Friday, February 12, 2016

The Catalytic Decomposition of Hydrogen Peroxide--Bust and Boom!

Please don't call it elephant's toothpaste.

The kids have been studying atoms and how they combine into molecules, and exploring chemical reactions is an excellent way to expand upon and enrich that study. Chemical reactions take molecules and make them into different molecules or break them down into atoms, and you can see that microscopic process with your very own eyes!

Science is amazing, isn't it?

One of the most accessible chemical reactions with a great wow factor is the catalytic decomposition of hydrogen peroxide. It's become common to refer to this demonstration as "elephant's toothpaste," and I have to admit that I just don't get that. Yes, it's a cute name. No, it doesn't relate to anything about the process or the science behind it. Yes, kids like cute names. No, it doesn't do kids any good to expose them to the demonstration without any explanation, as if it's simply a fun magic trick. SCIENCE is the magic here, my Friends! Let your kids know that this is SCIENCE!

*steps down off soapbox*

Ahem... anyway, there are several different ways to force the decomposition of hydrogen peroxide, but as we learned for ourselves, some are less user-friendly than others.

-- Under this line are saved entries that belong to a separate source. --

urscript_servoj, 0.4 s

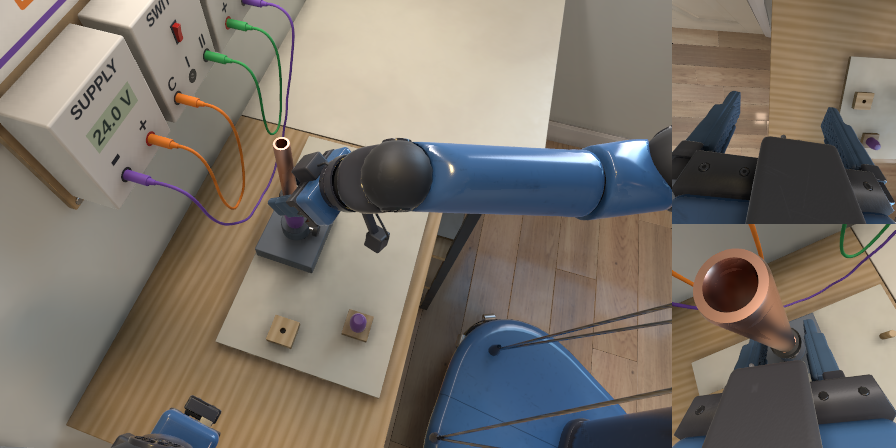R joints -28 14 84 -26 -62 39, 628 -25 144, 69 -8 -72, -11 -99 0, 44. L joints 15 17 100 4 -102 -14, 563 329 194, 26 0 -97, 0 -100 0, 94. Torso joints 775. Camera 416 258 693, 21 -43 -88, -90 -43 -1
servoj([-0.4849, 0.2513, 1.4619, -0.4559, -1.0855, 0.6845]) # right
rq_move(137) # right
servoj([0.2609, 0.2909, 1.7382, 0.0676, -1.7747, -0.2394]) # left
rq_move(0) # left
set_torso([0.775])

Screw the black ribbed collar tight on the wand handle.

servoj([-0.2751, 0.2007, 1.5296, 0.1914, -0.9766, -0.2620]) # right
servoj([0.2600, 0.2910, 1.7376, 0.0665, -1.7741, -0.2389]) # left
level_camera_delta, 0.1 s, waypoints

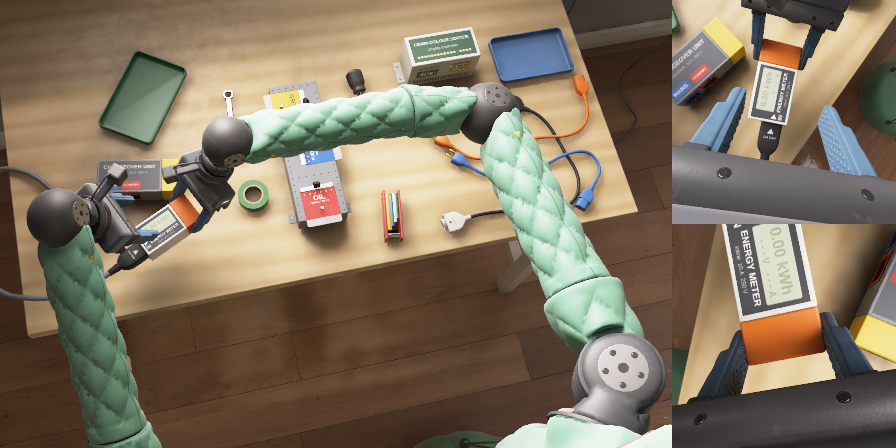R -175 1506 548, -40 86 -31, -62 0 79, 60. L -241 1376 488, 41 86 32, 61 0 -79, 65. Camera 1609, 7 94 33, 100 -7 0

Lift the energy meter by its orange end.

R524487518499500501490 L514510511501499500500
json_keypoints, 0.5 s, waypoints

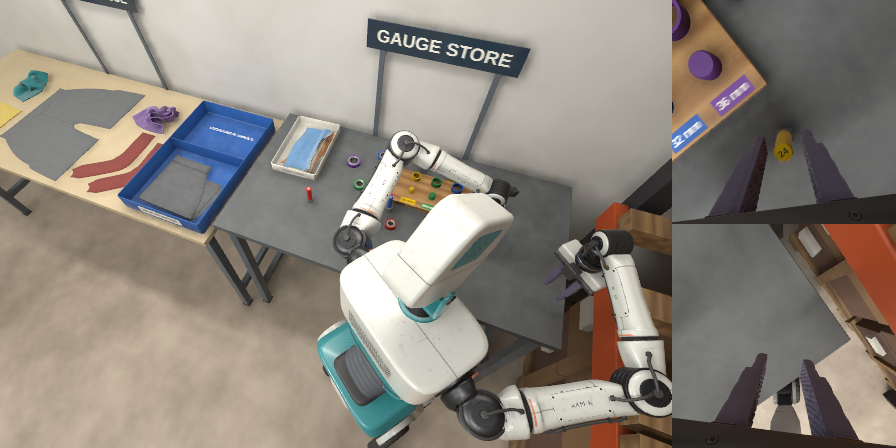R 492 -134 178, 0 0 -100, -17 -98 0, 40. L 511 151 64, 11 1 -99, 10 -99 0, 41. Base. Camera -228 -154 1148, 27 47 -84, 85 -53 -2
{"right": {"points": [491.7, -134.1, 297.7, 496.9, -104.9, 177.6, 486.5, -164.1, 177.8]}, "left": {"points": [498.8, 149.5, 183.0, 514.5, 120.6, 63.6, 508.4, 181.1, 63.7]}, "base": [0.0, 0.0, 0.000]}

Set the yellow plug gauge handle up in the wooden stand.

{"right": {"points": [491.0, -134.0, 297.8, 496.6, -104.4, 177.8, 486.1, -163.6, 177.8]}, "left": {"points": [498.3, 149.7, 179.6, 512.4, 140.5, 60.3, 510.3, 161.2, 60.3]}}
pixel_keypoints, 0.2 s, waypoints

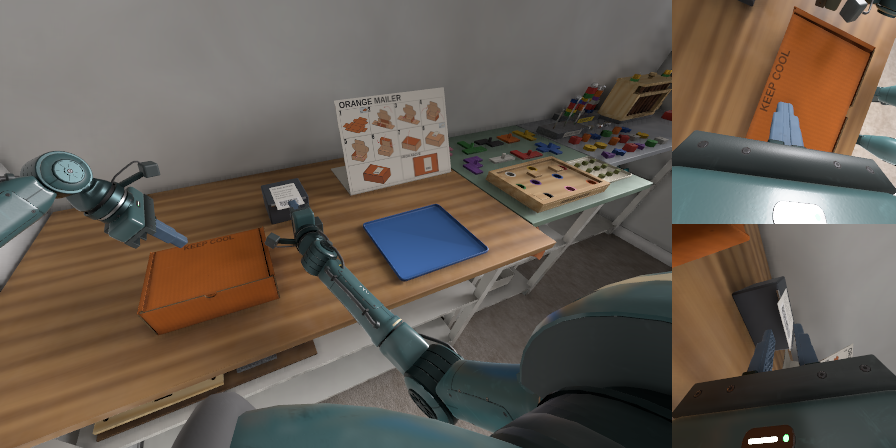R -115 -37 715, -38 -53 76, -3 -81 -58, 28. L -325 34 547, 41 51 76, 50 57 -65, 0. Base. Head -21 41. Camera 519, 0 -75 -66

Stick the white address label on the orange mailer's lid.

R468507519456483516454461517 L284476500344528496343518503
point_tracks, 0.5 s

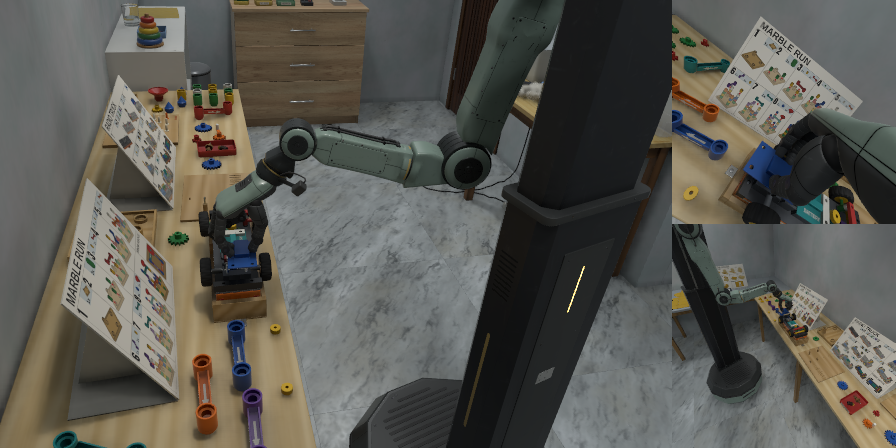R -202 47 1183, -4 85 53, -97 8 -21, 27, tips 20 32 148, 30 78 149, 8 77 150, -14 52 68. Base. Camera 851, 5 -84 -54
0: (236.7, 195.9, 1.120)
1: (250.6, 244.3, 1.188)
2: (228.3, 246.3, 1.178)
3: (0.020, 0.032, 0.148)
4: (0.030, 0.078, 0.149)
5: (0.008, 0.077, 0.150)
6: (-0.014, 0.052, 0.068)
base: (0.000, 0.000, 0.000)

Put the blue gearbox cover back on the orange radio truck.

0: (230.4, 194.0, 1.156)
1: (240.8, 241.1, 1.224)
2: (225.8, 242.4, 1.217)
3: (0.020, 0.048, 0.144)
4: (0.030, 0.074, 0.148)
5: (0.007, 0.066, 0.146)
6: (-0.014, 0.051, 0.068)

We first tried forcing the decomposition of hydrogen peroxide using yeast as a catalyst:



It was a total bust. I doubt that it worked any more quickly than simply exposing the hydrogen peroxide to the sun would. We played around with it, had to leave for an activity, came back hours later, and were like, "Oh, it finally foamed up... yay."

Another day, we tried the demonstration again with proper supplies, and it worked like a dream.

Instead of jacking around with household supplies, I bought the actual proper ingredients, both 20-volume hydrogen peroxide and 40-volume hydrogen peroxide (for an interesting comparison) and potassium iodide.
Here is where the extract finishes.